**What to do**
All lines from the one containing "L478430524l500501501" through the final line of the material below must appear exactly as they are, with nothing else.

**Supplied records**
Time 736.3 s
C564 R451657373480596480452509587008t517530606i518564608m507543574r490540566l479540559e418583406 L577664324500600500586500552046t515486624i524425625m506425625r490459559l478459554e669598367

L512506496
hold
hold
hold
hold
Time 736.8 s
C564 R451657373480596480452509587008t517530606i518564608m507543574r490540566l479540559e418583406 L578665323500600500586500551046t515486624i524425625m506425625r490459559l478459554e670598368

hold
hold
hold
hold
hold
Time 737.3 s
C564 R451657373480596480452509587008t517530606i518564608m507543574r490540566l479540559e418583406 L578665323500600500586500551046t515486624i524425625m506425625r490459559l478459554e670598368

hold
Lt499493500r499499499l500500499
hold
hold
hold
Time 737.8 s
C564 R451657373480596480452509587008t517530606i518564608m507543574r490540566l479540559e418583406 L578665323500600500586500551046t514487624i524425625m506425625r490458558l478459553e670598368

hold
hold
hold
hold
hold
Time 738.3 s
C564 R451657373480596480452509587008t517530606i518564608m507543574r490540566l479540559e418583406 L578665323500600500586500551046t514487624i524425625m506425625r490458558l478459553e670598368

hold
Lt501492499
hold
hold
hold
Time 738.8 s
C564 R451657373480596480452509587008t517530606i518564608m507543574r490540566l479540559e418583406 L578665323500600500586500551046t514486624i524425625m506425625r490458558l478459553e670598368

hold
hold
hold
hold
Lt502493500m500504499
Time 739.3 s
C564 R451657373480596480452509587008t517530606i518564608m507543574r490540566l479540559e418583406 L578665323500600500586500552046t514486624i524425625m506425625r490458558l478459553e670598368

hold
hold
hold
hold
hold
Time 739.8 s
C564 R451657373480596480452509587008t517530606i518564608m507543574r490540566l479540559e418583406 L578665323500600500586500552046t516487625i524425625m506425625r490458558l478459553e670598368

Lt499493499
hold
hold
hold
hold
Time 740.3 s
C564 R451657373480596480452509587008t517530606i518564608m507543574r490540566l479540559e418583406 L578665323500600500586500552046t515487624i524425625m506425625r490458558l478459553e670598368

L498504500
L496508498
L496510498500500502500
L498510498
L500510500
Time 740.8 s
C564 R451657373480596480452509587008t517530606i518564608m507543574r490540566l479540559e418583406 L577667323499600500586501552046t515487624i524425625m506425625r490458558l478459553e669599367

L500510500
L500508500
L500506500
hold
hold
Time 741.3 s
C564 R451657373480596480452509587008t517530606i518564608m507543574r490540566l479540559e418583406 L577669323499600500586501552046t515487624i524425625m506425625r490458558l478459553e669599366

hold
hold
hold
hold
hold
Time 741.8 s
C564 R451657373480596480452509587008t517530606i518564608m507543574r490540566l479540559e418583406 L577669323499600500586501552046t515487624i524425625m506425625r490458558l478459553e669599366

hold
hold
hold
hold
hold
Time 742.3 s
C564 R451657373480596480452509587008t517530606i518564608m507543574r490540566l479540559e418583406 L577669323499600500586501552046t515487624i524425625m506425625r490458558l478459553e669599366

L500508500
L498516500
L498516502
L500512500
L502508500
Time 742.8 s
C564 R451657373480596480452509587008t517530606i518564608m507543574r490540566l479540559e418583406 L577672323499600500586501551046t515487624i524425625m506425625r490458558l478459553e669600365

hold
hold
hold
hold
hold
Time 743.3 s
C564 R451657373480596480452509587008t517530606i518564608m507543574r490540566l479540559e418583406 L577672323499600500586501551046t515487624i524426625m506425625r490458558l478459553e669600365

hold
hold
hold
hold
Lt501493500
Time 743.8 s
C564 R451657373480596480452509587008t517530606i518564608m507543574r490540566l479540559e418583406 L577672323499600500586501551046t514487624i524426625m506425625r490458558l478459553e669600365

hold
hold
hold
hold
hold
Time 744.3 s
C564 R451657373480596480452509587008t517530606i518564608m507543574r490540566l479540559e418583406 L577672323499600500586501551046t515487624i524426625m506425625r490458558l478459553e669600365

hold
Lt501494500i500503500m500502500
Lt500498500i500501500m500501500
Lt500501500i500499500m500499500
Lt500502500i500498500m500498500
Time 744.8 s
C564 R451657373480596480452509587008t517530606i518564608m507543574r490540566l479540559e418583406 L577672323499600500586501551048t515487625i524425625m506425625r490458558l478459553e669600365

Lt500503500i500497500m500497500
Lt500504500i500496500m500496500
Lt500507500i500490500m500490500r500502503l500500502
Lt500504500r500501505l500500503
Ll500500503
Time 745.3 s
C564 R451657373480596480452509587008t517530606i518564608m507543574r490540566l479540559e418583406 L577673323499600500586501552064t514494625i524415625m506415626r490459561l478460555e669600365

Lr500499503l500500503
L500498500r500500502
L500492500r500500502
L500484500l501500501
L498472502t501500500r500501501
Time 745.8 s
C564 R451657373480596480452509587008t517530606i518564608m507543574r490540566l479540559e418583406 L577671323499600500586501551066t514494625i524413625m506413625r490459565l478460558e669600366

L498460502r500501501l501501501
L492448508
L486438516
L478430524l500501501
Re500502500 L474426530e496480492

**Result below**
L478430524l500501501
Re500502500 L474426530e496480492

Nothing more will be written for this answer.